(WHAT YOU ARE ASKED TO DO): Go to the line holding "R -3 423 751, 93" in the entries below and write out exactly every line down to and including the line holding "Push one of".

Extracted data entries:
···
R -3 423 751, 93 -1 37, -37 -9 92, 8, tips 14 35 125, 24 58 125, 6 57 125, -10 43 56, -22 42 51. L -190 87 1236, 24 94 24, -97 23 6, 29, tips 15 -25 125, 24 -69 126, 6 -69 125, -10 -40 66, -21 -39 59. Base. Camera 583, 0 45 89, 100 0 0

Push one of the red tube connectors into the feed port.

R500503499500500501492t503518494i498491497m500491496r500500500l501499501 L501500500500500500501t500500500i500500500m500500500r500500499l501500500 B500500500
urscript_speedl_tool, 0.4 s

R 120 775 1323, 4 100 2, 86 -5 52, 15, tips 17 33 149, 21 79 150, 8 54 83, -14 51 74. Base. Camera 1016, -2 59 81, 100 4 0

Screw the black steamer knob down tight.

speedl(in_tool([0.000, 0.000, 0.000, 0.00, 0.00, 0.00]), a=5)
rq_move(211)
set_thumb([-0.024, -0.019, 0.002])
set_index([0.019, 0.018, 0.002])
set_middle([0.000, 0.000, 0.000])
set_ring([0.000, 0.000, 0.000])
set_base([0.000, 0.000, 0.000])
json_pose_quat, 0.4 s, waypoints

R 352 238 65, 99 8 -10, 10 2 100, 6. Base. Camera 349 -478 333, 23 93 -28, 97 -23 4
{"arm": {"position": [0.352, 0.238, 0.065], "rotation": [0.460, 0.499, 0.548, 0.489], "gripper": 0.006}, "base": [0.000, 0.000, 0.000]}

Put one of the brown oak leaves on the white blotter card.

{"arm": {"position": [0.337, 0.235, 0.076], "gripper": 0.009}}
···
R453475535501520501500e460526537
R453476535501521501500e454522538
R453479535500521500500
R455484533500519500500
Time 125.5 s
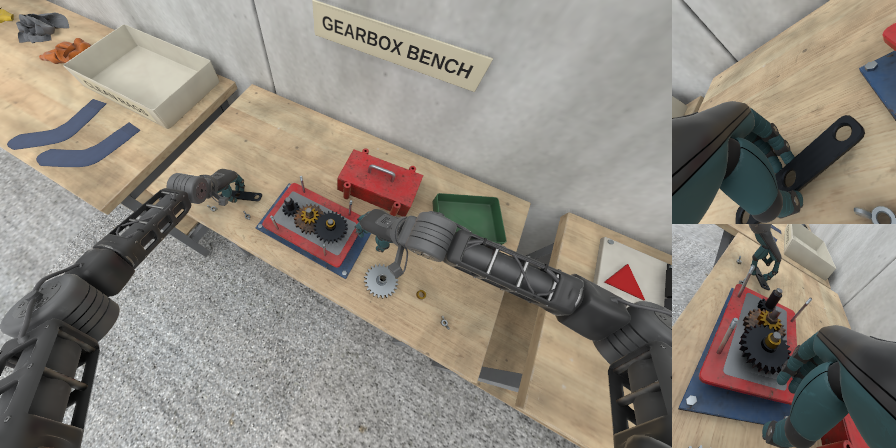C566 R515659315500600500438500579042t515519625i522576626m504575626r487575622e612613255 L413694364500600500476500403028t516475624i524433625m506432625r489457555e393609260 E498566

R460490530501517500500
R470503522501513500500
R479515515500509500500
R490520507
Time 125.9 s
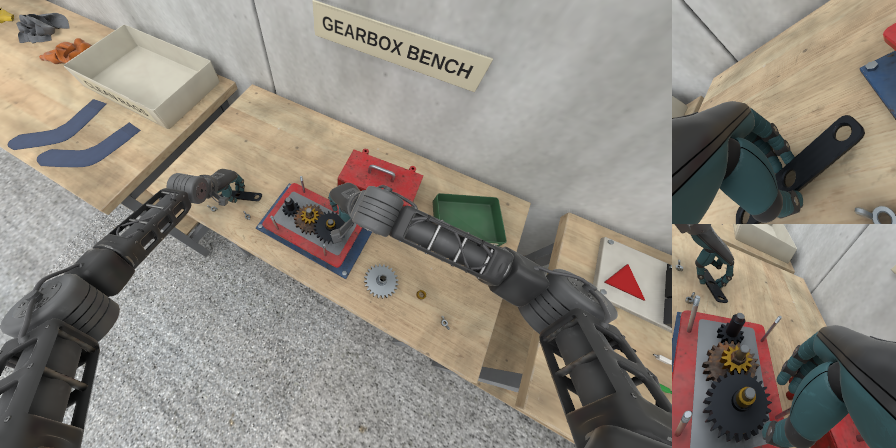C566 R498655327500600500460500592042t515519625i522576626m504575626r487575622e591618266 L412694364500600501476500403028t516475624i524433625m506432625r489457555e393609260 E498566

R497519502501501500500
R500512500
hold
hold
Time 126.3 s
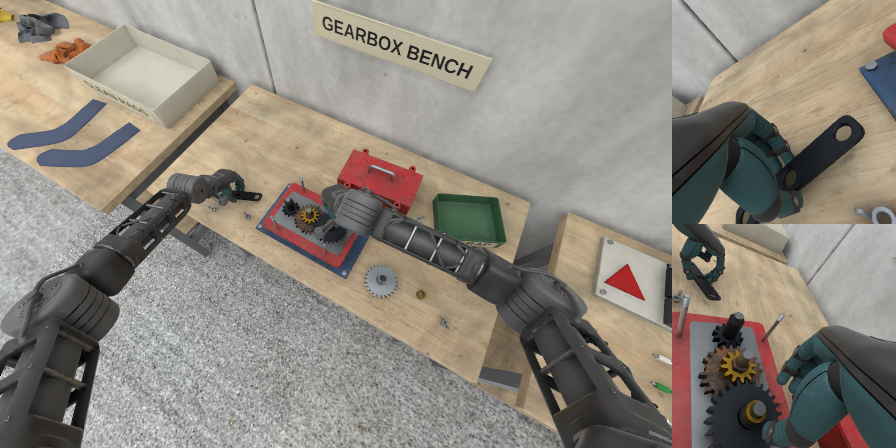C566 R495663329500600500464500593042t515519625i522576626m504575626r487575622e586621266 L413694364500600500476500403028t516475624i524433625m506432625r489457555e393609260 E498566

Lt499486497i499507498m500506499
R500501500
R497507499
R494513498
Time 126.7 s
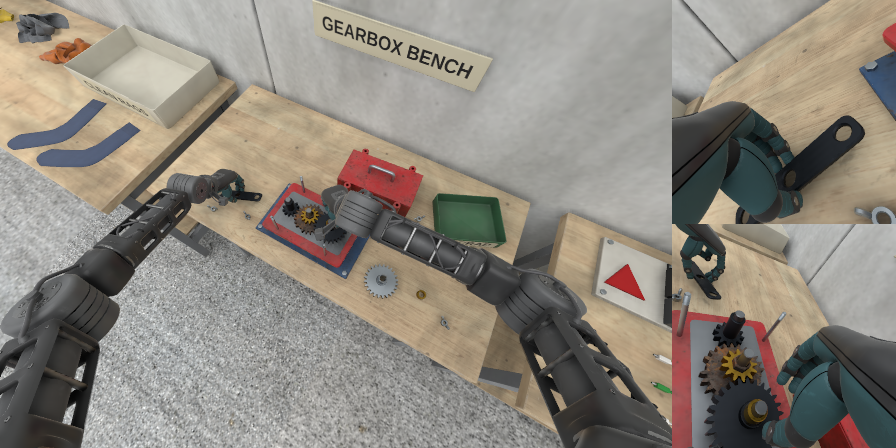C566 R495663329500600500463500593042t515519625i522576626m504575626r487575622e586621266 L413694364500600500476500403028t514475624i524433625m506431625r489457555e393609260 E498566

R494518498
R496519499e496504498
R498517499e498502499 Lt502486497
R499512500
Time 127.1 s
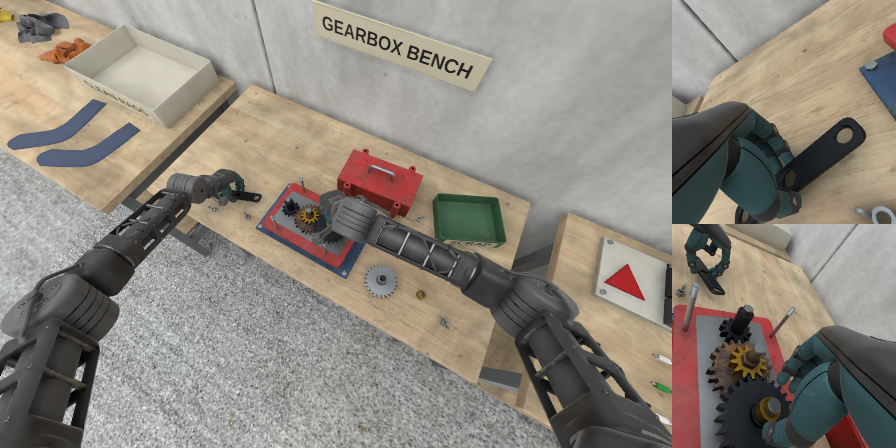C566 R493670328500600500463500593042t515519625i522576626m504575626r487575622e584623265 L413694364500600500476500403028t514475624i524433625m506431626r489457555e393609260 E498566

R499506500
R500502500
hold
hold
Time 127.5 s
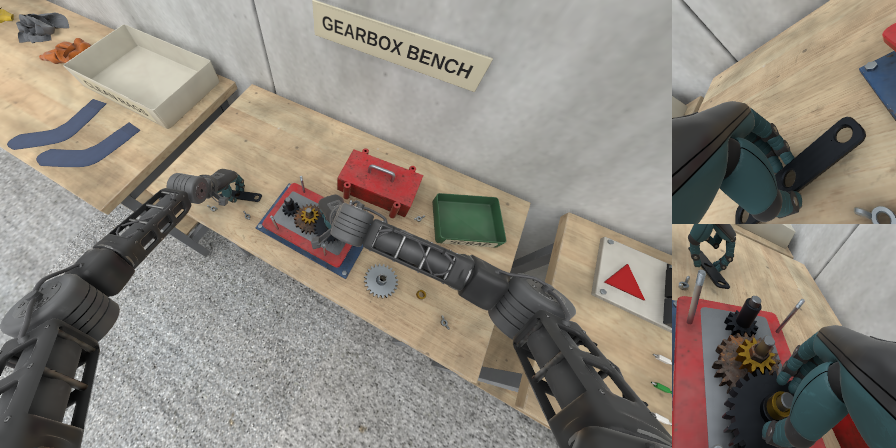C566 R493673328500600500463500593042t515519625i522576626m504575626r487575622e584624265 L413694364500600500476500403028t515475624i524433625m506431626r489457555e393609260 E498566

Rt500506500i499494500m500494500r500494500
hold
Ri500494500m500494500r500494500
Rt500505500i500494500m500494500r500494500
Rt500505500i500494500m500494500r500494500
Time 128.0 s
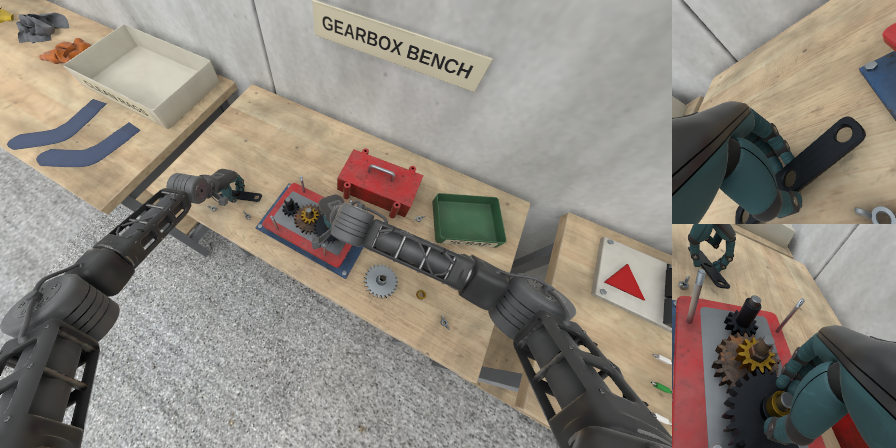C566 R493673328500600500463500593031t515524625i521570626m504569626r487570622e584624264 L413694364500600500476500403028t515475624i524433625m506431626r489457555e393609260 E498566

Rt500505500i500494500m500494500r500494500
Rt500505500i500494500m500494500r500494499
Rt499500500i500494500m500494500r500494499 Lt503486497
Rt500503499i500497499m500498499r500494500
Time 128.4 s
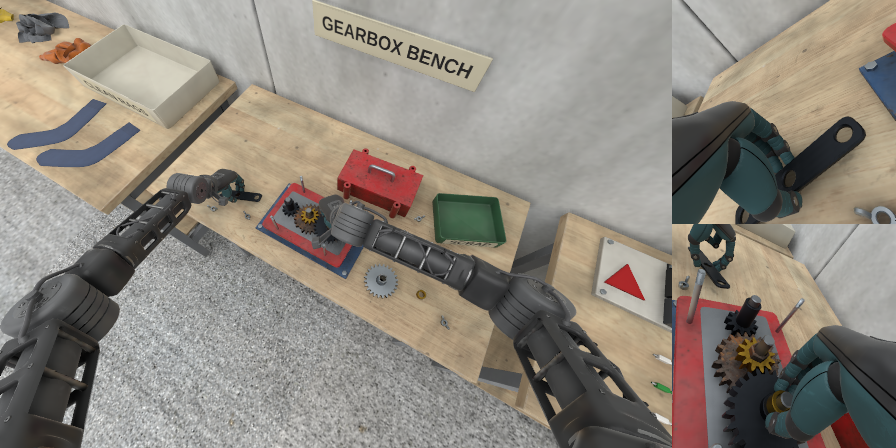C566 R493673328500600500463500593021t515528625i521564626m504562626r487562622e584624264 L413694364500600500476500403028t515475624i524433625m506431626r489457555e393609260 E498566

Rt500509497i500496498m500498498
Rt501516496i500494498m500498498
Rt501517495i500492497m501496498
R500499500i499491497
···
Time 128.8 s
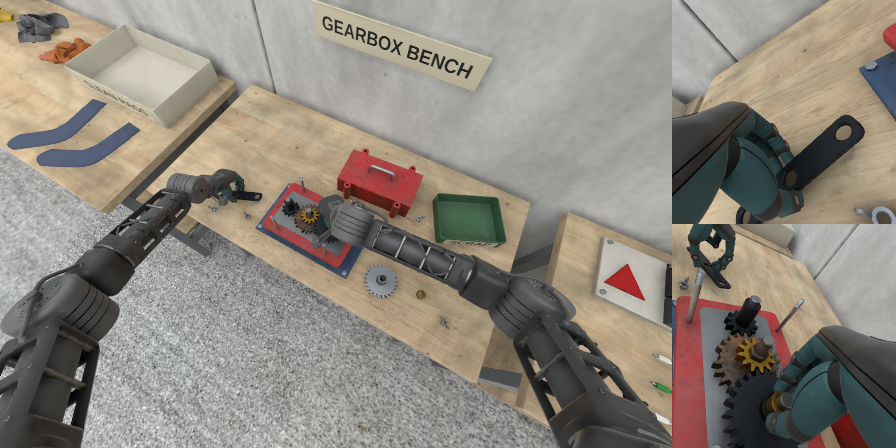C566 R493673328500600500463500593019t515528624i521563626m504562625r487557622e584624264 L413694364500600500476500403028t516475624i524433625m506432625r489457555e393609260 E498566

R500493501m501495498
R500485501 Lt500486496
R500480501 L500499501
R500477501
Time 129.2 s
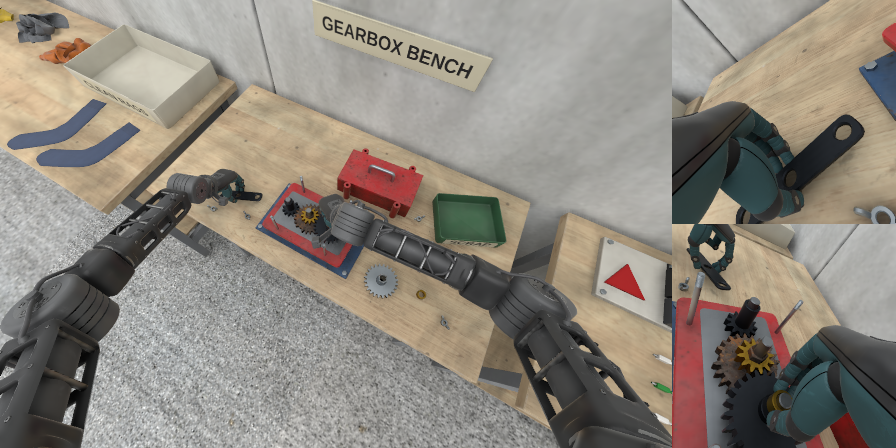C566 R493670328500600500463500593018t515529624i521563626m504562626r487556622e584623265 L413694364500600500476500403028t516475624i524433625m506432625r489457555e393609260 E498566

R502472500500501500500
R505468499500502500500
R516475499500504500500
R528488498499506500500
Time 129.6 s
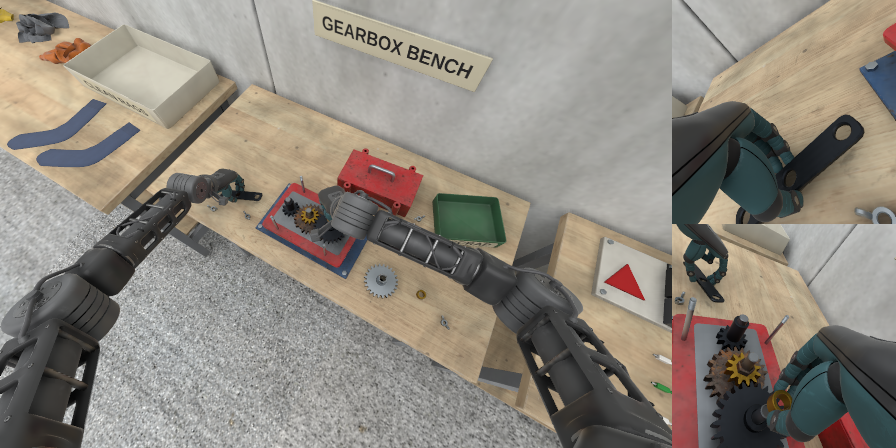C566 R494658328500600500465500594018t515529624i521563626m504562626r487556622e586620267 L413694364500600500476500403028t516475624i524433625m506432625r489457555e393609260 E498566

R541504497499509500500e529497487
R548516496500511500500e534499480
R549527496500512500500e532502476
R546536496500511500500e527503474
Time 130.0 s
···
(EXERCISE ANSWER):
R -3 423 751, 93 -1 37, -37 -9 92, 8, tips 14 35 125, 24 58 125, 6 57 125, -10 43 56, -22 42 51. L -190 87 1236, 24 94 24, -97 23 6, 29, tips 15 -25 125, 24 -69 126, 6 -69 125, -10 -40 66, -21 -39 59. Base. Camera 583, 0 45 89, 100 0 0

Push one of the red tube connectors into the feed port.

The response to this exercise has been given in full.